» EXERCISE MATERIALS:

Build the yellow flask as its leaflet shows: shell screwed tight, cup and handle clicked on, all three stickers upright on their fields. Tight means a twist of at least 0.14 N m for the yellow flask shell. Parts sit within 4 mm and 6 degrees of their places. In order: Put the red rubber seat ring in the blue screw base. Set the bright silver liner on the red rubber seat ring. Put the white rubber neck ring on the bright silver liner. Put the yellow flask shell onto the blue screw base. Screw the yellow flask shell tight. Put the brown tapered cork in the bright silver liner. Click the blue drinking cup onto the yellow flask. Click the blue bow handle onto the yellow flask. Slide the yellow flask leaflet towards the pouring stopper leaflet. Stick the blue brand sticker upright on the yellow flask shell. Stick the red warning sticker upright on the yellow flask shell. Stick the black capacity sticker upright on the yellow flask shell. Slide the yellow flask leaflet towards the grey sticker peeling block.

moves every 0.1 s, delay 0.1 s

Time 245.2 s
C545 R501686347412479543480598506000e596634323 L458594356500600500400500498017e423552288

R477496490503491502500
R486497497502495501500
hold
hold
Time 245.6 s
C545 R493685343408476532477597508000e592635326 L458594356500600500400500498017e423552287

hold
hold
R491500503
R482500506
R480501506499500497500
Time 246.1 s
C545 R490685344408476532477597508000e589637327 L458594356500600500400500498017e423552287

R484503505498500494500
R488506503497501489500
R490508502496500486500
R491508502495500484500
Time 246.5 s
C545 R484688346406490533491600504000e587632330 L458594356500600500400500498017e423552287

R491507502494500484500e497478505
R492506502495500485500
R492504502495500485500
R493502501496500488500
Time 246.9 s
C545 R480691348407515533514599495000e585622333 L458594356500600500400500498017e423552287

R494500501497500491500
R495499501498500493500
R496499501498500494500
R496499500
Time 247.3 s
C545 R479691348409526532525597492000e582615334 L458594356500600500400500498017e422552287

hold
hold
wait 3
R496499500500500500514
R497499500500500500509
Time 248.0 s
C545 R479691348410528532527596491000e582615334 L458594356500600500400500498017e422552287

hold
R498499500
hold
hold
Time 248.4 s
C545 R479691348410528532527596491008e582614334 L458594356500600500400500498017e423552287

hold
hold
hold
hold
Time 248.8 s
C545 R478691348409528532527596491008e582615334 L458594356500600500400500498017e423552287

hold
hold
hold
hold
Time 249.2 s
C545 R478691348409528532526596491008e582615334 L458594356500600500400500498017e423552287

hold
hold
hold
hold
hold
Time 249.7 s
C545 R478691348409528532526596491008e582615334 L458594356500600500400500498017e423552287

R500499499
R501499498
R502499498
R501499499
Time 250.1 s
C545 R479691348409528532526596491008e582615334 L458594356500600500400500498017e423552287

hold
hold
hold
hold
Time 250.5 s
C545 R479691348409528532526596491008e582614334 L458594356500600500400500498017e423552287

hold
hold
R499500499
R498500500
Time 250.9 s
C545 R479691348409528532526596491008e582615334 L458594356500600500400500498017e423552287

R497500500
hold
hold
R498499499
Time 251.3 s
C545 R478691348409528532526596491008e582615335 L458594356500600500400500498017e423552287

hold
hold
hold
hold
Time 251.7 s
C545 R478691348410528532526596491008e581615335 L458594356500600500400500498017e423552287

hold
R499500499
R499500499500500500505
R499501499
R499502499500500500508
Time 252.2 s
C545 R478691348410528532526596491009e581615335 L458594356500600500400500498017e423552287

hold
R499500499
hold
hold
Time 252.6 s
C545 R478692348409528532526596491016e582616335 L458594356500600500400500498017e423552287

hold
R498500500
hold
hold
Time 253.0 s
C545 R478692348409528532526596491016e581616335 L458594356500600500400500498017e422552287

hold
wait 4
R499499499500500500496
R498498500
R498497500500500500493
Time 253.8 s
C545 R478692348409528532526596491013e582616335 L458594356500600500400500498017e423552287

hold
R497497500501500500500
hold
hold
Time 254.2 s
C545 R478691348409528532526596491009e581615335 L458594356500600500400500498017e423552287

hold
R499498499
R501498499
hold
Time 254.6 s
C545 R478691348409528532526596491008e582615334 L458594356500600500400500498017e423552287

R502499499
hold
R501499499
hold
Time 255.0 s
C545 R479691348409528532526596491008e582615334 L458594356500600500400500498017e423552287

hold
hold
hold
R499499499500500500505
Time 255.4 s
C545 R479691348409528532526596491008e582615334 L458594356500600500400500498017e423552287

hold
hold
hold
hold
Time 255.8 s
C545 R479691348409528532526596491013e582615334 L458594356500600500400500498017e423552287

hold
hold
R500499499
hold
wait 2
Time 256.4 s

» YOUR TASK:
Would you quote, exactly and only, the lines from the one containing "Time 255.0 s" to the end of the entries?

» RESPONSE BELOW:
Time 255.0 s
C545 R479691348409528532526596491008e582615334 L458594356500600500400500498017e423552287

hold
hold
hold
R499499499500500500505
Time 255.4 s
C545 R479691348409528532526596491008e582615334 L458594356500600500400500498017e423552287

hold
hold
hold
hold
Time 255.8 s
C545 R479691348409528532526596491013e582615334 L458594356500600500400500498017e423552287

hold
hold
R500499499
hold
wait 2
Time 256.4 s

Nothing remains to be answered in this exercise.